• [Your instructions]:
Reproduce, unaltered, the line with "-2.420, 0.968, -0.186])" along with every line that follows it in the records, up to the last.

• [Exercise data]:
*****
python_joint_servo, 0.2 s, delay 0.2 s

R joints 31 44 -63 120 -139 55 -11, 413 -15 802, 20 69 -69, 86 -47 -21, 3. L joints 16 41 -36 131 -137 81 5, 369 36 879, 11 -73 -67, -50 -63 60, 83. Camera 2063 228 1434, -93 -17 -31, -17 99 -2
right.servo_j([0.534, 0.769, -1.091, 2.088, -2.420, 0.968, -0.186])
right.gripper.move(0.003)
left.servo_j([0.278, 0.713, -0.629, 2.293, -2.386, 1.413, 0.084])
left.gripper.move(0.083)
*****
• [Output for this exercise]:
right.servo_j([0.534, 0.769, -1.091, 2.088, -2.420, 0.968, -0.186])
right.gripper.move(0.003)
left.servo_j([0.278, 0.713, -0.629, 2.293, -2.386, 1.413, 0.084])
left.gripper.move(0.083)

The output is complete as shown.